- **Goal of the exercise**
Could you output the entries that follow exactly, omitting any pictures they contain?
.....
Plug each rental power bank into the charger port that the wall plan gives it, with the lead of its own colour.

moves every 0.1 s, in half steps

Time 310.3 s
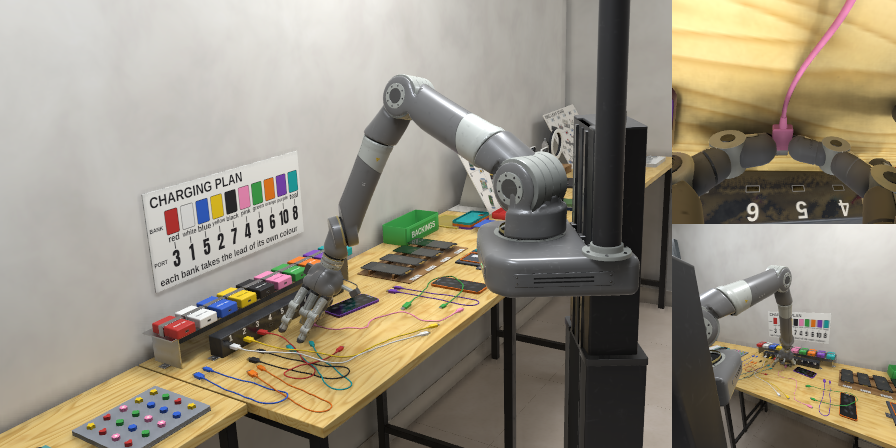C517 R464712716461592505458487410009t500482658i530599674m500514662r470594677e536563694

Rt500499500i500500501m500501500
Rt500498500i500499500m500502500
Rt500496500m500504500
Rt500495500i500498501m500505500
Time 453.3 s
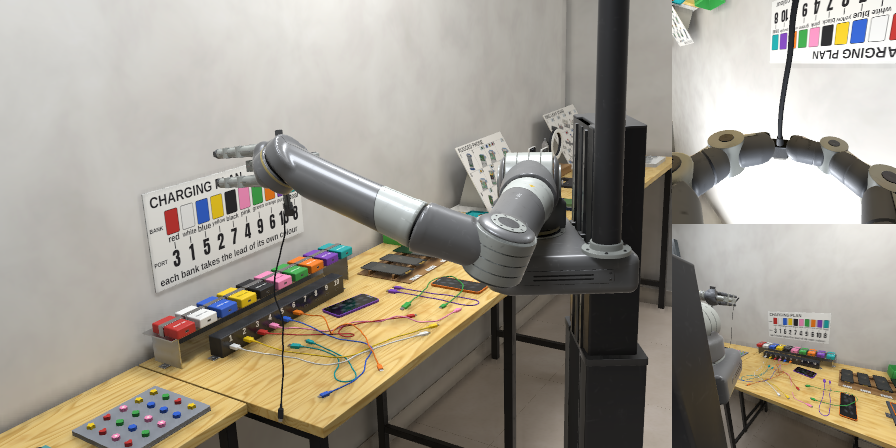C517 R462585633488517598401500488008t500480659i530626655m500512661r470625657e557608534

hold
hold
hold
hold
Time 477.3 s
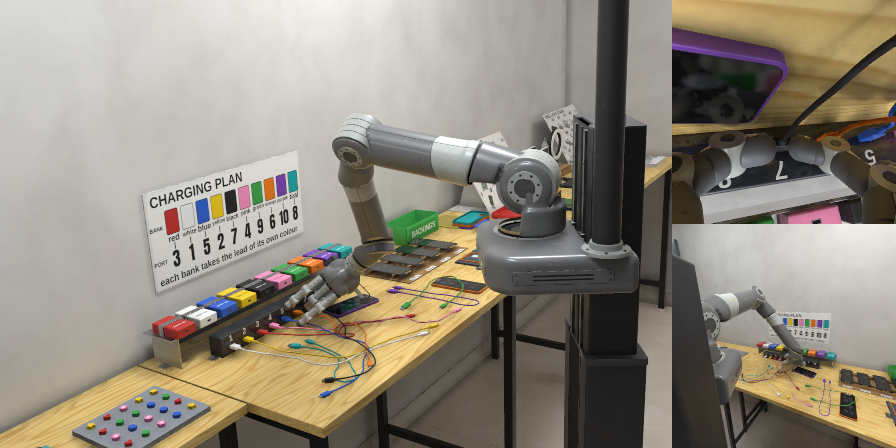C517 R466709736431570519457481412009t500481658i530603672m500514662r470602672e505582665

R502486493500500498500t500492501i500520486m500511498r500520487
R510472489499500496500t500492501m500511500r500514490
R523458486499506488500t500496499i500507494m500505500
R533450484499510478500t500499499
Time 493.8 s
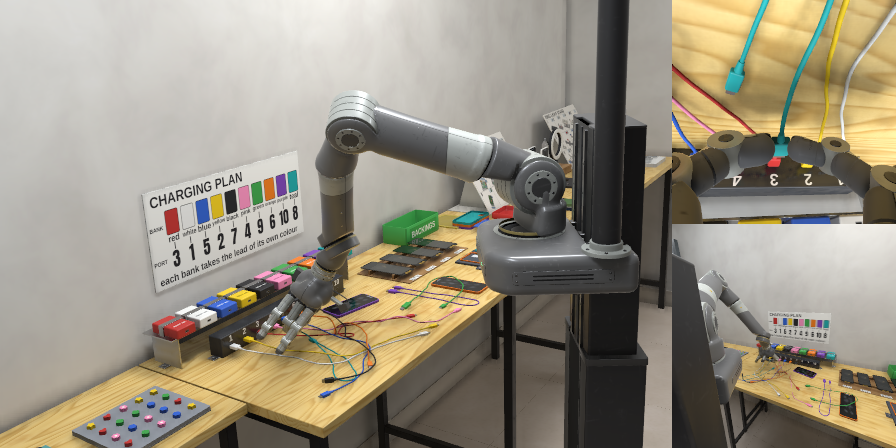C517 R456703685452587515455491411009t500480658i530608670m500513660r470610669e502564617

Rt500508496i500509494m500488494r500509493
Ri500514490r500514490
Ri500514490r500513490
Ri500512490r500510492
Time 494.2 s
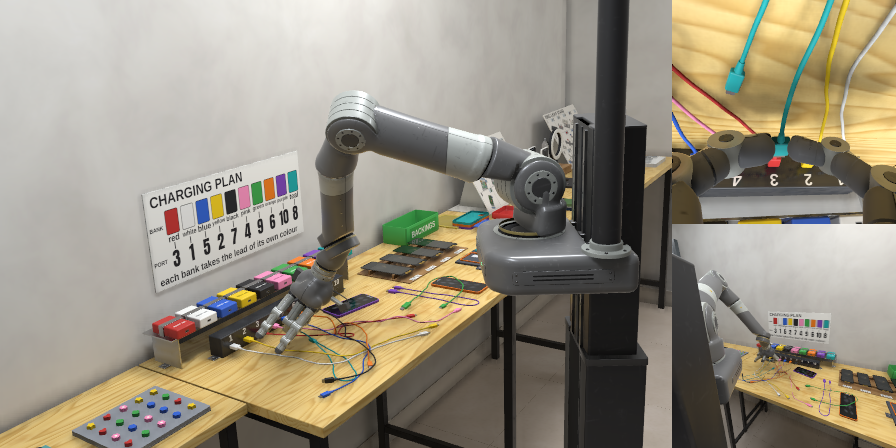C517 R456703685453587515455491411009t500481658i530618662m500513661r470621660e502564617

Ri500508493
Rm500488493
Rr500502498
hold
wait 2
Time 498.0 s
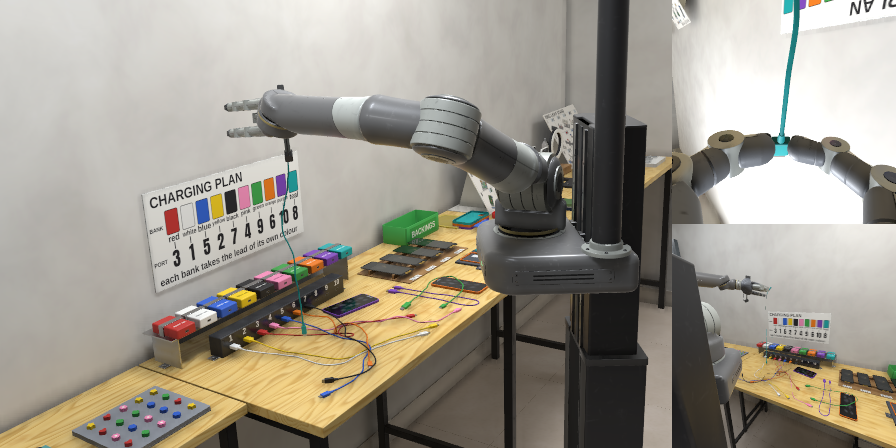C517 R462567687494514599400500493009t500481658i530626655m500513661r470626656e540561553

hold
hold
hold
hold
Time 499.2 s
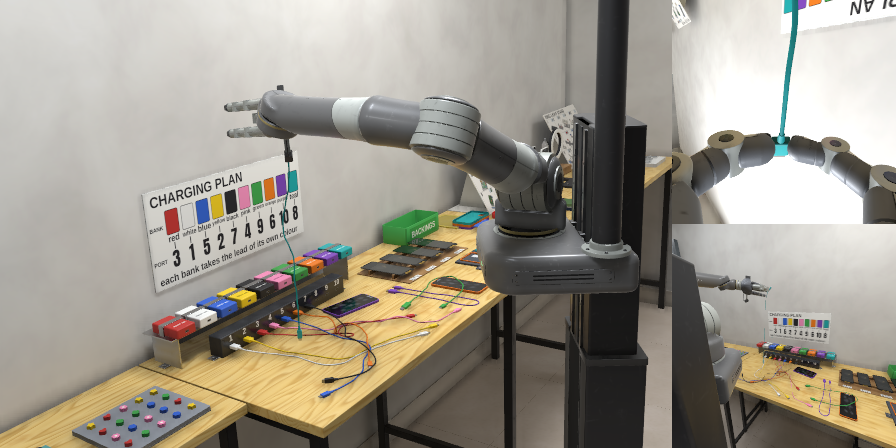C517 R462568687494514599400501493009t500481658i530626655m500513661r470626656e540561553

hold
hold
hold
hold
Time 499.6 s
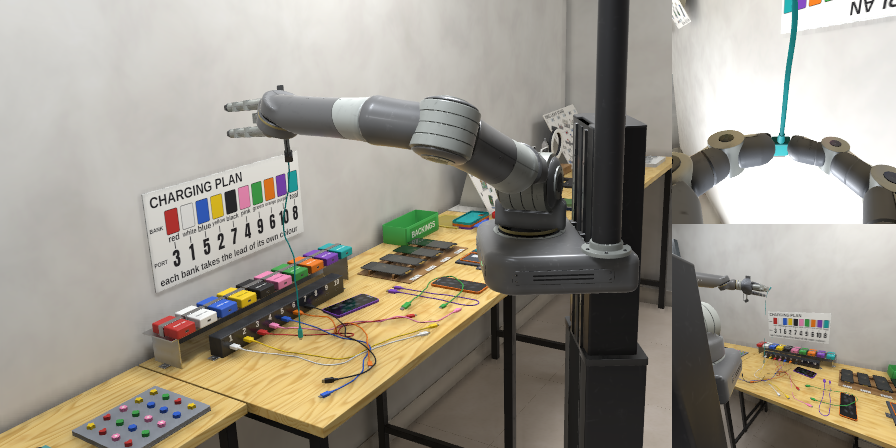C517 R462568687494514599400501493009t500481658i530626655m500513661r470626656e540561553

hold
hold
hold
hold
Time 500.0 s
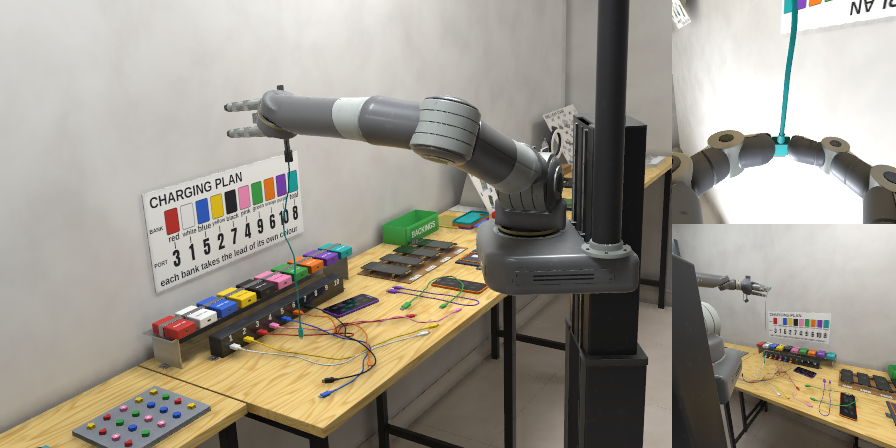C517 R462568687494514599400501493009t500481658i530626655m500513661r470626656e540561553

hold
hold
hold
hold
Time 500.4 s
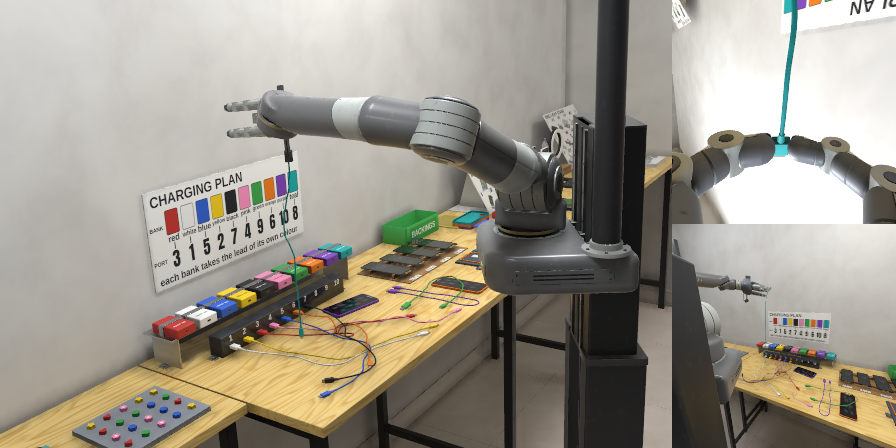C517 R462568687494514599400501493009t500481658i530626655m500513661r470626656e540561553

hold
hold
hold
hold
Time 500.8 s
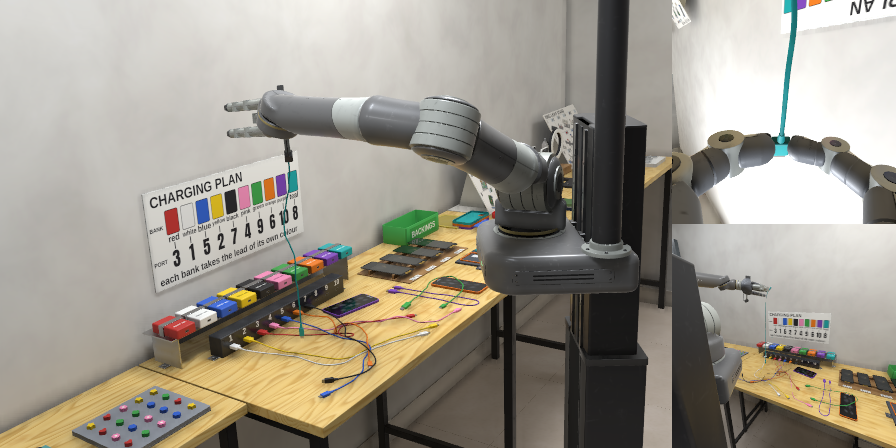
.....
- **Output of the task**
Plug each rental power bank into the charger port that the wall plan gives it, with the lead of its own colour.

moves every 0.1 s, in half steps

Time 310.3 s
C517 R464712716461592505458487410009t500482658i530599674m500514662r470594677e536563694

Rt500499500i500500501m500501500
Rt500498500i500499500m500502500
Rt500496500m500504500
Rt500495500i500498501m500505500
Time 453.3 s
C517 R462585633488517598401500488008t500480659i530626655m500512661r470625657e557608534

hold
hold
hold
hold
Time 477.3 s
C517 R466709736431570519457481412009t500481658i530603672m500514662r470602672e505582665

R502486493500500498500t500492501i500520486m500511498r500520487
R510472489499500496500t500492501m500511500r500514490
R523458486499506488500t500496499i500507494m500505500
R533450484499510478500t500499499
Time 493.8 s
C517 R456703685452587515455491411009t500480658i530608670m500513660r470610669e502564617

Rt500508496i500509494m500488494r500509493
Ri500514490r500514490
Ri500514490r500513490
Ri500512490r500510492
Time 494.2 s
C517 R456703685453587515455491411009t500481658i530618662m500513661r470621660e502564617

Ri500508493
Rm500488493
Rr500502498
hold
wait 2
Time 498.0 s
C517 R462567687494514599400500493009t500481658i530626655m500513661r470626656e540561553

hold
hold
hold
hold
Time 499.2 s
C517 R462568687494514599400501493009t500481658i530626655m500513661r470626656e540561553

hold
hold
hold
hold
Time 499.6 s
C517 R462568687494514599400501493009t500481658i530626655m500513661r470626656e540561553

hold
hold
hold
hold
Time 500.0 s
C517 R462568687494514599400501493009t500481658i530626655m500513661r470626656e540561553

hold
hold
hold
hold
Time 500.4 s
C517 R462568687494514599400501493009t500481658i530626655m500513661r470626656e540561553

hold
hold
hold
hold
Time 500.8 s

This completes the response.